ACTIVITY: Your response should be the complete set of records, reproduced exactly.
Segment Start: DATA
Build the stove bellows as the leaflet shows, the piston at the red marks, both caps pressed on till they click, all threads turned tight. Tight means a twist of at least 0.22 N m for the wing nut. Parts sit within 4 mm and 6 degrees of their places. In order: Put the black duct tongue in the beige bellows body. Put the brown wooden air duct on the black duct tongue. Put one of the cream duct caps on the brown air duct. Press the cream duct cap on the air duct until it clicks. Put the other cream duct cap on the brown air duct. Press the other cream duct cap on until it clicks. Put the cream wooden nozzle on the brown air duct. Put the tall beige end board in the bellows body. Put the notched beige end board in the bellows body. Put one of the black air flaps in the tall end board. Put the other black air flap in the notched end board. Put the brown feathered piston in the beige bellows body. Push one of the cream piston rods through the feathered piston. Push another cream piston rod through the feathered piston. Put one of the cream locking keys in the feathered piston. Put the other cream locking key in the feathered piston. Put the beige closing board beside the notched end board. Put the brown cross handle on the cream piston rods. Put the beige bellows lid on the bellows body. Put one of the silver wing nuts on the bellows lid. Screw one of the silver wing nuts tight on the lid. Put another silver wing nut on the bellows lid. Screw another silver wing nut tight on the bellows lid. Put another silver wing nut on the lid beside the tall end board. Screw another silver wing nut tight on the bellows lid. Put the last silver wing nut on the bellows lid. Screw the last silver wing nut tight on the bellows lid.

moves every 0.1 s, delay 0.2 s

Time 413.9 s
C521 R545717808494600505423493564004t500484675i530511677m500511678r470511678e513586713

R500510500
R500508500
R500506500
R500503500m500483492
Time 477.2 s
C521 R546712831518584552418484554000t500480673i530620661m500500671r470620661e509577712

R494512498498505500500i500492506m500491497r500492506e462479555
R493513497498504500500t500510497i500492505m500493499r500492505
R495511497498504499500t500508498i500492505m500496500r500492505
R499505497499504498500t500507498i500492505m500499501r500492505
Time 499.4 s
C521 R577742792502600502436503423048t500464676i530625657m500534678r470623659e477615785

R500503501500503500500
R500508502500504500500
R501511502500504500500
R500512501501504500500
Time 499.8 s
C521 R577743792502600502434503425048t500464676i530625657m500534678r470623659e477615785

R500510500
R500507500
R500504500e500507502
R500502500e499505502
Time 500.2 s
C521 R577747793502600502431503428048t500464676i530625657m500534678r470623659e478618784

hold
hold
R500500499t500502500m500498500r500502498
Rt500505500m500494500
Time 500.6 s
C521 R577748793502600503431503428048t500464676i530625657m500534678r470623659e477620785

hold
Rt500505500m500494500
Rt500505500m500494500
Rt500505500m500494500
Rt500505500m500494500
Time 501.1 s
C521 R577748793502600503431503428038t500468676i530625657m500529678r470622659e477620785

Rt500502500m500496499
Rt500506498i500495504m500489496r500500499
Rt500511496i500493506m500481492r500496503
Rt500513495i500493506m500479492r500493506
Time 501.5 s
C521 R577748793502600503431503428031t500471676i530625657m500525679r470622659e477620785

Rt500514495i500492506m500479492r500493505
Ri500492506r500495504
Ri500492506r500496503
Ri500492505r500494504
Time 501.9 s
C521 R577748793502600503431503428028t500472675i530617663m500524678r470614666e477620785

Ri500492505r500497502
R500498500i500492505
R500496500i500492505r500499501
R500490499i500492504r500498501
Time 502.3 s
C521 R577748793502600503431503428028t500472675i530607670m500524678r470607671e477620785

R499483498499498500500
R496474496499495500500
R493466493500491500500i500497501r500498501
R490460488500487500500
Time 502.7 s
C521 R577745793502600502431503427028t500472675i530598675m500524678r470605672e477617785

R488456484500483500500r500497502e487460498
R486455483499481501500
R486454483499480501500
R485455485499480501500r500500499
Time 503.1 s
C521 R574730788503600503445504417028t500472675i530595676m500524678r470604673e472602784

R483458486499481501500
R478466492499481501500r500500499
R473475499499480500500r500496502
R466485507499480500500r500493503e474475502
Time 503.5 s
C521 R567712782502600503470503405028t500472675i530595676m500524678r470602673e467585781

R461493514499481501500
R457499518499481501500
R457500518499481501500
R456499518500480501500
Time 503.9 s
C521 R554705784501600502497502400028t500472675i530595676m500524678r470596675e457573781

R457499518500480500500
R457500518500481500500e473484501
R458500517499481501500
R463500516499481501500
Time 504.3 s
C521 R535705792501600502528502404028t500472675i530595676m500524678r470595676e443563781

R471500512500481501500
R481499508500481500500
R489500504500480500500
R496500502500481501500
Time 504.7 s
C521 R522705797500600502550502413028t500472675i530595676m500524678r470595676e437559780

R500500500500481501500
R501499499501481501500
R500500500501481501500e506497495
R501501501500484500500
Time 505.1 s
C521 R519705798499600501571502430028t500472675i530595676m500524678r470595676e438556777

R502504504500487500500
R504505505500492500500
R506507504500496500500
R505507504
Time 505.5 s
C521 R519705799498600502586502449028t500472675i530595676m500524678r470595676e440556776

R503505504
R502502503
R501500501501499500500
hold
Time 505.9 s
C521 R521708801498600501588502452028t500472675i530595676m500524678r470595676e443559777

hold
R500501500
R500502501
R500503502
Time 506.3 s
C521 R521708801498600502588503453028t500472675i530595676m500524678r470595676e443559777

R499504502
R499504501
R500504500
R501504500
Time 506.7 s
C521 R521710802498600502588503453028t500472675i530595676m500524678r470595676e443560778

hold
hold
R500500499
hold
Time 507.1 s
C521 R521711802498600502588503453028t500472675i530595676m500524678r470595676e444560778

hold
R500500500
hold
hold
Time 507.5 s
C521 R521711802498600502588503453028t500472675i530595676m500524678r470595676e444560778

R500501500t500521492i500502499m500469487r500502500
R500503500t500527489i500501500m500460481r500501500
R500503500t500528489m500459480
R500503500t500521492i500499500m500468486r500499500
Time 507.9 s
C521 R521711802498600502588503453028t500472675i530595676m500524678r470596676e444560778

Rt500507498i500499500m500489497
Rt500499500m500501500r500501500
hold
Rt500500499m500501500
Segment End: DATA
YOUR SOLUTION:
Build the stove bellows as the leaflet shows, the piston at the red marks, both caps pressed on till they click, all threads turned tight. Tight means a twist of at least 0.22 N m for the wing nut. Parts sit within 4 mm and 6 degrees of their places. In order: Put the black duct tongue in the beige bellows body. Put the brown wooden air duct on the black duct tongue. Put one of the cream duct caps on the brown air duct. Press the cream duct cap on the air duct until it clicks. Put the other cream duct cap on the brown air duct. Press the other cream duct cap on until it clicks. Put the cream wooden nozzle on the brown air duct. Put the tall beige end board in the bellows body. Put the notched beige end board in the bellows body. Put one of the black air flaps in the tall end board. Put the other black air flap in the notched end board. Put the brown feathered piston in the beige bellows body. Push one of the cream piston rods through the feathered piston. Push another cream piston rod through the feathered piston. Put one of the cream locking keys in the feathered piston. Put the other cream locking key in the feathered piston. Put the beige closing board beside the notched end board. Put the brown cross handle on the cream piston rods. Put the beige bellows lid on the bellows body. Put one of the silver wing nuts on the bellows lid. Screw one of the silver wing nuts tight on the lid. Put another silver wing nut on the bellows lid. Screw another silver wing nut tight on the bellows lid. Put another silver wing nut on the lid beside the tall end board. Screw another silver wing nut tight on the bellows lid. Put the last silver wing nut on the bellows lid. Screw the last silver wing nut tight on the bellows lid.

moves every 0.1 s, delay 0.2 s

Time 413.9 s
C521 R545717808494600505423493564004t500484675i530511677m500511678r470511678e513586713

R500510500
R500508500
R500506500
R500503500m500483492
Time 477.2 s
C521 R546712831518584552418484554000t500480673i530620661m500500671r470620661e509577712

R494512498498505500500i500492506m500491497r500492506e462479555
R493513497498504500500t500510497i500492505m500493499r500492505
R495511497498504499500t500508498i500492505m500496500r500492505
R499505497499504498500t500507498i500492505m500499501r500492505
Time 499.4 s
C521 R577742792502600502436503423048t500464676i530625657m500534678r470623659e477615785

R500503501500503500500
R500508502500504500500
R501511502500504500500
R500512501501504500500
Time 499.8 s
C521 R577743792502600502434503425048t500464676i530625657m500534678r470623659e477615785

R500510500
R500507500
R500504500e500507502
R500502500e499505502
Time 500.2 s
C521 R577747793502600502431503428048t500464676i530625657m500534678r470623659e478618784

hold
hold
R500500499t500502500m500498500r500502498
Rt500505500m500494500
Time 500.6 s
C521 R577748793502600503431503428048t500464676i530625657m500534678r470623659e477620785

hold
Rt500505500m500494500
Rt500505500m500494500
Rt500505500m500494500
Rt500505500m500494500
Time 501.1 s
C521 R577748793502600503431503428038t500468676i530625657m500529678r470622659e477620785

Rt500502500m500496499
Rt500506498i500495504m500489496r500500499
Rt500511496i500493506m500481492r500496503
Rt500513495i500493506m500479492r500493506
Time 501.5 s
C521 R577748793502600503431503428031t500471676i530625657m500525679r470622659e477620785

Rt500514495i500492506m500479492r500493505
Ri500492506r500495504
Ri500492506r500496503
Ri500492505r500494504
Time 501.9 s
C521 R577748793502600503431503428028t500472675i530617663m500524678r470614666e477620785

Ri500492505r500497502
R500498500i500492505
R500496500i500492505r500499501
R500490499i500492504r500498501
Time 502.3 s
C521 R577748793502600503431503428028t500472675i530607670m500524678r470607671e477620785

R499483498499498500500
R496474496499495500500
R493466493500491500500i500497501r500498501
R490460488500487500500
Time 502.7 s
C521 R577745793502600502431503427028t500472675i530598675m500524678r470605672e477617785

R488456484500483500500r500497502e487460498
R486455483499481501500
R486454483499480501500
R485455485499480501500r500500499
Time 503.1 s
C521 R574730788503600503445504417028t500472675i530595676m500524678r470604673e472602784

R483458486499481501500
R478466492499481501500r500500499
R473475499499480500500r500496502
R466485507499480500500r500493503e474475502
Time 503.5 s
C521 R567712782502600503470503405028t500472675i530595676m500524678r470602673e467585781

R461493514499481501500
R457499518499481501500
R457500518499481501500
R456499518500480501500
Time 503.9 s
C521 R554705784501600502497502400028t500472675i530595676m500524678r470596675e457573781

R457499518500480500500
R457500518500481500500e473484501
R458500517499481501500
R463500516499481501500
Time 504.3 s
C521 R535705792501600502528502404028t500472675i530595676m500524678r470595676e443563781

R471500512500481501500
R481499508500481500500
R489500504500480500500
R496500502500481501500
Time 504.7 s
C521 R522705797500600502550502413028t500472675i530595676m500524678r470595676e437559780

R500500500500481501500
R501499499501481501500
R500500500501481501500e506497495
R501501501500484500500
Time 505.1 s
C521 R519705798499600501571502430028t500472675i530595676m500524678r470595676e438556777

R502504504500487500500
R504505505500492500500
R506507504500496500500
R505507504
Time 505.5 s
C521 R519705799498600502586502449028t500472675i530595676m500524678r470595676e440556776

R503505504
R502502503
R501500501501499500500
hold
Time 505.9 s
C521 R521708801498600501588502452028t500472675i530595676m500524678r470595676e443559777

hold
R500501500
R500502501
R500503502
Time 506.3 s
C521 R521708801498600502588503453028t500472675i530595676m500524678r470595676e443559777

R499504502
R499504501
R500504500
R501504500
Time 506.7 s
C521 R521710802498600502588503453028t500472675i530595676m500524678r470595676e443560778

hold
hold
R500500499
hold
Time 507.1 s
C521 R521711802498600502588503453028t500472675i530595676m500524678r470595676e444560778

hold
R500500500
hold
hold
Time 507.5 s
C521 R521711802498600502588503453028t500472675i530595676m500524678r470595676e444560778

R500501500t500521492i500502499m500469487r500502500
R500503500t500527489i500501500m500460481r500501500
R500503500t500528489m500459480
R500503500t500521492i500499500m500468486r500499500
Time 507.9 s
C521 R521711802498600502588503453028t500472675i530595676m500524678r470596676e444560778

Rt500507498i500499500m500489497
Rt500499500m500501500r500501500
hold
Rt500500499m500501500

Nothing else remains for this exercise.